Cette rupture se rencontre de la même façon dans la musique, les films, la banque, l’assurance. Le vrai challenge que rencontrent toutes ces industries est précisément, dans cette nouvelle économie de l’abondance, de trouver de nouveaux business models qui sont compatibles avec ce nouvel environnement. Et ceux qui les trouvent le plus vite sont, là encore, les nouvelles entreprises et les start-up. C’est comme cela que Airbnb se construit sur l’abondance des chambres disponibles, que Waze tire bénéfice de l’abondance des GPS sur nos téléphones, que « la crème de la crème » parie sur l’abondance des stagiaires qui cherchent des jobs d’étudiants, etc. C’est ce que l’on appelle les « organisations exponentielles », selon l’expression de Salim Ismail dans son livre.

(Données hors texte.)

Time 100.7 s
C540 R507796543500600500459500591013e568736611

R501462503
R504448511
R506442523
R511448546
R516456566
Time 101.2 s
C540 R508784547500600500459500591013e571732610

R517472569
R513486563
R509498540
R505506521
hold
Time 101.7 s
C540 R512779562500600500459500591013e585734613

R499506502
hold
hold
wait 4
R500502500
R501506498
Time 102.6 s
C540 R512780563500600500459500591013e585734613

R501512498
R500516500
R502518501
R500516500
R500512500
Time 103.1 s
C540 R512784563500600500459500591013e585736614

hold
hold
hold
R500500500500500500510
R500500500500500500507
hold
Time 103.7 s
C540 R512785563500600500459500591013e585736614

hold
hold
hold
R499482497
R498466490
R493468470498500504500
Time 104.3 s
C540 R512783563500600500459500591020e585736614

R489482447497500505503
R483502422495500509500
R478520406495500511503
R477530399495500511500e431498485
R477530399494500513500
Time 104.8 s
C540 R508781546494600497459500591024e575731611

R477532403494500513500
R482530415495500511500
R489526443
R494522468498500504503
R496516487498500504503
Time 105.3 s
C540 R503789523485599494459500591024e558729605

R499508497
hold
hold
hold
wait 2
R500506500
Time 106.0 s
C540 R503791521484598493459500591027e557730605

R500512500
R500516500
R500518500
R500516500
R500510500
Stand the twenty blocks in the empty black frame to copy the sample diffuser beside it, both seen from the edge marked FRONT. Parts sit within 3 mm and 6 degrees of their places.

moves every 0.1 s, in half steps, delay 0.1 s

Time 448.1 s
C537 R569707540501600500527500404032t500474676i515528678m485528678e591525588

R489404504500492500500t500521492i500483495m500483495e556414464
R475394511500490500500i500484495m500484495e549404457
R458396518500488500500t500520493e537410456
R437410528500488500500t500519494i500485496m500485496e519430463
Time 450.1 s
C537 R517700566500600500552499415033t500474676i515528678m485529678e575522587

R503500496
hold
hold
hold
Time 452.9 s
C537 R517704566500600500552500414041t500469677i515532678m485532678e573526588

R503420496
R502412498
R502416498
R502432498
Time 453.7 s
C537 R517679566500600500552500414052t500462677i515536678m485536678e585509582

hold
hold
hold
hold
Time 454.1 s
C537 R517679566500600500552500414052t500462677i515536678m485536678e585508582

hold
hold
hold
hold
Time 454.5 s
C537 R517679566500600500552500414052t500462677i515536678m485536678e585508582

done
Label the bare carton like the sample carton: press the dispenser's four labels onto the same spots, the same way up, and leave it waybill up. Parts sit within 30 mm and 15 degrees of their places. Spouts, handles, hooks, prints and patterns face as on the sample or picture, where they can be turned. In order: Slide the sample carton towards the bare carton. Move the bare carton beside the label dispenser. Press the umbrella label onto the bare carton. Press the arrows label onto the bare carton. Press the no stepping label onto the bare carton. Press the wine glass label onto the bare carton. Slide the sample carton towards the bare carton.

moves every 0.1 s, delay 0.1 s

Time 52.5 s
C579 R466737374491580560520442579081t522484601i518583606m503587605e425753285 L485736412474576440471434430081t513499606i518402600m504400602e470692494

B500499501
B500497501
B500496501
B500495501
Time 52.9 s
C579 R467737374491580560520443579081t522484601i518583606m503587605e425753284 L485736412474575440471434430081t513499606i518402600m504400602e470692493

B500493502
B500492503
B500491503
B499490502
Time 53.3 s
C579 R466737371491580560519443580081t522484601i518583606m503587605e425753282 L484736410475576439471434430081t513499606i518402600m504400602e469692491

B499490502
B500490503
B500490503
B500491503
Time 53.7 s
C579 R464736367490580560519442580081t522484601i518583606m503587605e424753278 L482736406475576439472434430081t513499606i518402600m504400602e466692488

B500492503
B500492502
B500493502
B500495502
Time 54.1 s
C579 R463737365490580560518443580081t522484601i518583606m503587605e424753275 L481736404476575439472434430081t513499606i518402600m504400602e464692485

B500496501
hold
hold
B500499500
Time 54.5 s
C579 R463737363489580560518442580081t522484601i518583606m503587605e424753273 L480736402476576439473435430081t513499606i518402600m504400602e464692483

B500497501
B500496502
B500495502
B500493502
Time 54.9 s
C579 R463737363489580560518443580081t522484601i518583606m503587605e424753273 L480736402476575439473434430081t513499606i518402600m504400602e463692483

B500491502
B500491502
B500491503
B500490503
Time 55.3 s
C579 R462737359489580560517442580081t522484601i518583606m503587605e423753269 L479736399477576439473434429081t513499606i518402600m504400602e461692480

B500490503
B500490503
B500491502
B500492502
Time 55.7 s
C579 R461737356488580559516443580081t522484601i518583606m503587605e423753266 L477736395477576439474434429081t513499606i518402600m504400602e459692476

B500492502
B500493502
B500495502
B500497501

Pendant que ces nouvelles entreprises investissent l’économie de l’abondance, les entreprises traditionnelles en sont encore, la plupart du temps, à se concentrer sur les modèles d’économie de la rareté, avec des modes de management et d’organisation qui sont restés linéaires, et très prédictifs (le futur ressemblera au passé que l’on a connu). Et elles se font doucement bousculer par les nouvelles, qui capturent la relation client, et réduisent les entreprises traditionnelles à des fournisseurs d'infrastructures pour les clients des start-up. C'est le modèle Booking, et de nombreux autres, vis-à-vis des hôteliers. C'est comme ça que se développe ManoMano.fr, en bousculant la distribution de produits de bricolage, d'abord pour les particuliers, et ensuite pour les professionnels, venant perturber, un tout petit peu, puis un peu plus,  les chaînes traditionnelles de distribution. 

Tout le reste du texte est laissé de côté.